For Nah’Shon “Bones” Hyland, Jan. 14 was the day it really clicked.
VCU took on a 13th-ranked Dayton that night in a packed UD Arena. And the freshman Hyland, in the fourth Atlantic 10 contest of his career, had a standout end to the first half.
He hit three baskets in a row, including two 3s, that helped the Rams grab the lead back for a time.
They went on to fall by 6, but Hyland, a point guard, finished with 16 points, which was then a career high. And he took away added assurance about his ability to compete at the college level.
“I knew that, sooner or later, I was going to get comfortable and be able to perform,” he said.
From that point, Hyland scored in double figures in eight of VCU’s final 13 games. He started the team’s final seven games. He shot 43.4% from 3-point range overall, which ranked third in the league, and 46.5% in conference play.
He was an A-10 all-rookie team pick, which seemed a foregone conclusion.
So, what’s next?
Hyland, as a sophomore, is readying for what will be an even more prominent role. He’s VCU’s best returning scorer at 9 points per game, after the transfer of Marcus Santos-Silva (12.8 ppg) to Texas Tech and departures of seniors De’Riante Jenkins (10.7) and Marcus Evans (9.8).
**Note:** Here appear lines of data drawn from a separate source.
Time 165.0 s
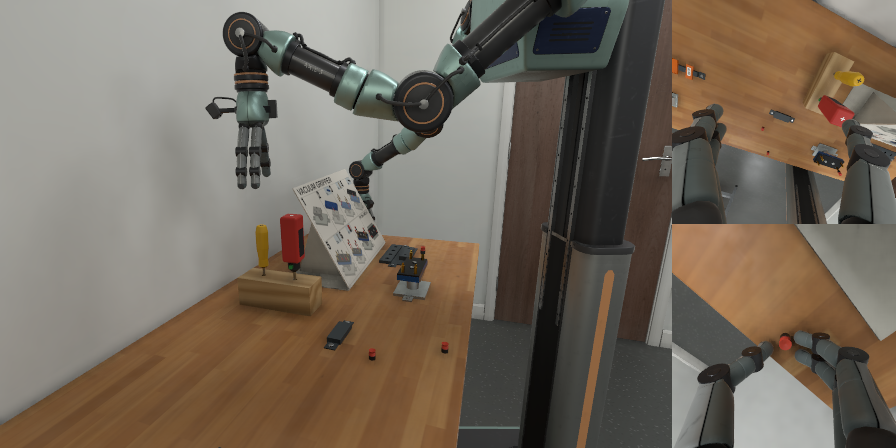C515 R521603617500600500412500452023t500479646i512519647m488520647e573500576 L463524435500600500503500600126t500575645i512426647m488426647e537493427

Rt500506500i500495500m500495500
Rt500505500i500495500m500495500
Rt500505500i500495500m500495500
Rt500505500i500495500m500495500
The Rams, who began official preseason practice Wednesday, plan to use him as more of a combo guard this year, allowing him to take greater advantage of his skillset. And with a team that skews much younger than a year ago, it seems he’s shaping up to be a leader, too.
“I’m very demanding of him, and he’s responded to it,” VCU coach Mike Rhoades said. “He’s not perfect, we’re not perfect, but what I like about it is he’s growing because he wants to get better.”
To Rhoades, one of the qualities of last year’s team that helped Hyland highly was that he didn’t have much pressure on him early in the year. He stepped into a roster with five seniors, including Evans at point guard.
Hyland was pushed into significant playing time later in the season due to injury, but he came off the bench for most the of the season. He averaged 15.7 minutes in nonconference play, and 24.1 in A-10 play.
So the gradual ease-in is something Rhoades believes was a benefit, before Hyland took off to close the year.
“He had a lot to learn, and he learned a lot, and he’s still learning a lot because he’s still a young player,” Rhoades said. “You want to acquire talent, then you want to develop that talent, and I think he’s developing and getting better and better.”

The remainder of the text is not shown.